A dupla provável, Marquinhos e Gabriel Magalhães, combina experiência internacional e força física. Danilo e Alex Sandro fecham uma linha defensiva conhecida, menos exuberante do que nomes de ataque, mas importante para dar chão a um time que ainda busca identidade sob Ancelotti. A Copa começa com glamour para quem assiste, mas para quem joga ela começa com duelos, cobertura, segunda bola e concentração.
Também há uma leitura política dentro do campo. Ancelotti não escolheu a braçadeira para agradar rede social. Escolheu alguém que pode conversar com árbitro, orientar a linha e segurar o time se o jogo sair do roteiro. O Brasil já sofreu em Copas recentes quando perdeu controle emocional ou não matou partidas que parecia dominar. A estreia é uma chance de mostrar que aprendeu alguma coisa.
O que observar contra Marrocos
Mais do que a foto do capitão no cara ou coroa, o que vai dizer se a escolha funcionou é o comportamento coletivo. Marquinhos terá de liderar uma defesa contra um rival que chega com memória recente forte e sem complexo diante do Brasil. Se a Seleção controlar profundidade, evitar faltas bobas perto da área e proteger Alisson, a braçadeira terá cumprido parte do seu papel silencioso.

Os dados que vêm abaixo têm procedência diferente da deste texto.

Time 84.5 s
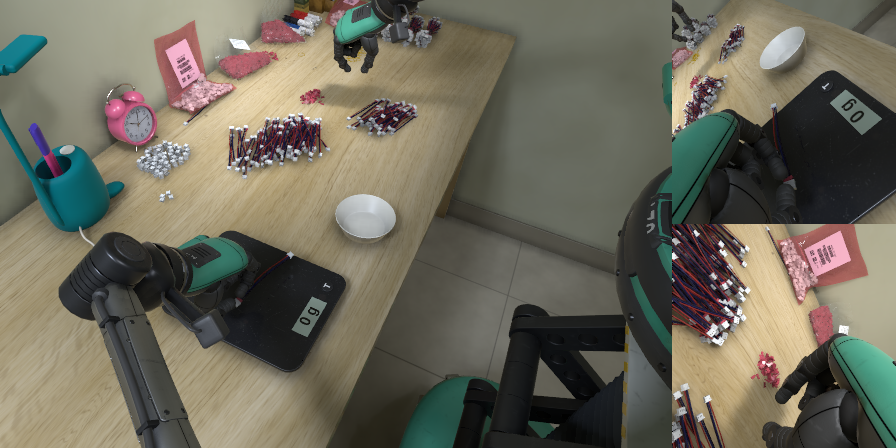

No ataque, a responsabilidade passa por Vini Jr., Raphinha e Matheus Cunha. Mas o primeiro jogo de Copa raramente aceita roteiro limpo. Pode ter nervosismo, placar travado e pressão acumulada. Nessa hora, capitão não é enfeite de transmissão. É o jogador que precisa manter o time dentro do plano quando a partida fica feia.
Marquinhos começa a Copa com a braçadeira. Agora precisa fazer o mais difícil: transformar símbolo em autoridade real. Para o Brasil, a estreia contra Marrocos não vale só três pontos. Vale a primeira resposta sobre que tipo de time Ancelotti conseguiu montar: uma seleção ainda presa ao ruído do ciclo ou um grupo capaz de entrar em campo com comando, frieza e alguma cara própria.